Multiplex immunohistochemistry (mIHC) permits the labeling of six or more distinct cell types within a single histologic tissue section. The classification of each cell type requires detection of uniquely colored chromogens localized to cells expressing biomarkers of interest. The most comprehensive and reproducible method to evaluate such slides is to employ digital pathology and image analysis pipelines to whole-slide images (WSIs). Our suite of deep learning tools quantitatively evaluates the expression of six biomarkers in mIHC WSIs. These methods address the current lack of readily available methods to evaluate more than four biomarkers and circumvent the need for specialized instrumentation to spectrally separate different colors.

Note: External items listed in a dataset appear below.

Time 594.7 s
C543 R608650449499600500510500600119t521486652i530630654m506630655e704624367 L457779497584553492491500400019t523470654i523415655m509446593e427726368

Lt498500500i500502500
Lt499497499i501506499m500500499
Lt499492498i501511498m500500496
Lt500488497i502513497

The use case application for our methods is a study that investigates tumor immune interactions in pancreatic ductal adenocarcinoma (PDAC) with a customized mIHC panel.

Methods

Six different colored chromogens were utilized to label T-cells (CD3, CD4, CD8), B-cells (CD20), macrophages (CD16), and tumor cells (K17) in formalin-fixed paraffin-embedded (FFPE) PDAC tissue sections. We leveraged pathologist annotations to develop complementary deep learning-based methods: (1) ColorAE is a deep autoencoder which segments stained objects based on color; (2) U-Net is a convolutional neural network (CNN) trained to segment cells based on color, texture and shape; and (3) ensemble methods that employ both ColorAE and U-Net, collectively referred to as ColorAE:U-Net. We assessed the performance of our methods using: structural similarity and DICE score to evaluate segmentation results of ColorAE against traditional color deconvolution; F1 score, sensitivity, positive predictive value, and DICE score to evaluate the predictions from ColorAE, U-Net, and ColorAE:U-Net ensemble methods against pathologist-generated ground truth. We then used prediction results for spatial analysis (nearest neighbor).

Results

We observed that (1) the performance of ColorAE is comparable to traditional color deconvolution for single-stain IHC images (note: traditional color deconvolution cannot be used for mIHC); (2) ColorAE and U-Net are complementary methods that detect six different classes of cells with comparable performance; (3) combinations of ColorAE and U-Net in ensemble methods outperform ColorAE and U-Net alone; and (4) ColorAE:U-Net ensemble methods can be employed for detailed analysis of the tumor microenvironment (TME).

Summary

We developed a suite of scalable deep learning methods to analyze 6 distinctly labeled cell populations in mIHC WSIs. We evaluated our methods and found that they reliably detected and classified cells in the PDAC tumor microenvironment. We also utilized the ColorAE:U-Net ensemble method to analyze 3 mIHC WSIs with nearest neighbor spatial analysis. We demonstrate a proof of concept that these methods can be employed to quantitatively describe the spatial distribution of immune cells within the tumor microenvironment. These complementary deep learning methods are readily deployable for use in clinical research studies.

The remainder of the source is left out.